Bringing Old Content Back to Life

Picture this: You run one of the most popular websites on the Web. Your site features vibrant conversations among your millions of users and has a rich network of linked content from across the Web. Users on your site publish over 250 million pieces of content per day.

There’s so much content on your site that it’s practically unimaginable. But your users are very limited in how they can enjoy all this great content – they can barely get a few shavings off the tip of the iceberg. Once a message is posted, it circulates for a few days and then is all but lost in space.

Is this a good model? What’s the point of having all that content if almost all of it is inaccessible?

Let’s consider another website. This one has just as much content, maybe even more. It’s called Facebook. They suffered from the same problem, and they responded with Timeline, a fantastic feature that helps users make sense of all the content that was once lost in the depths of their walls. It brings old content up to the surface in a usable and useful way. It also puts the content into a unique, interesting and worthwhile context: Users aren’t just sharing pictures of cats and commenting on each other’s relationship updates – they’re constructing their Timelines. Facebook did a fantastic job positioning their content curation efforts. (Their introduction video is practically tear-jerking.)

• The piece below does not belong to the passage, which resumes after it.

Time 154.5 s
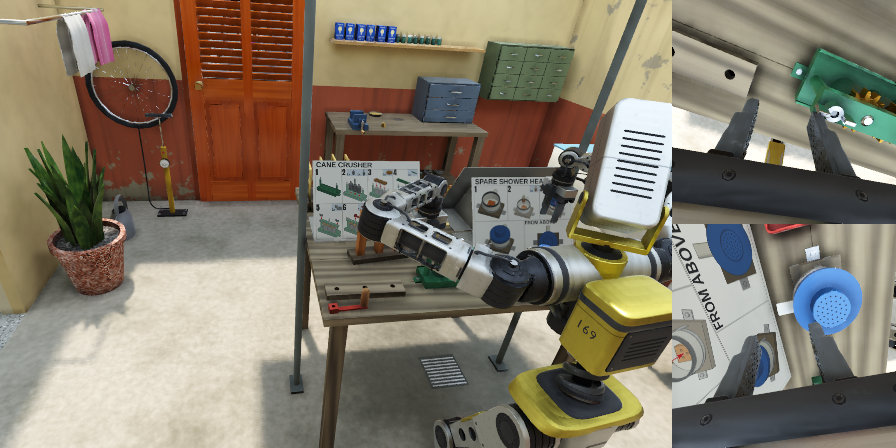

A website without historical content strategy is like a library without any method of organizing its books.

The other website I was describing? Twitter. They could do with a little more content curation, don’t you think? They’ve started doing this with their Discover page, but it still only focuses on the here and now — what about those billions of interesting tweets that everyone’s forgotten about?

In planning our content strategies, we not only need to think about what we do with the content that was generated this week, but also what we do with the content that was made years ago. Sure, it could just lie dormant, but isn’t it better if we put it to work?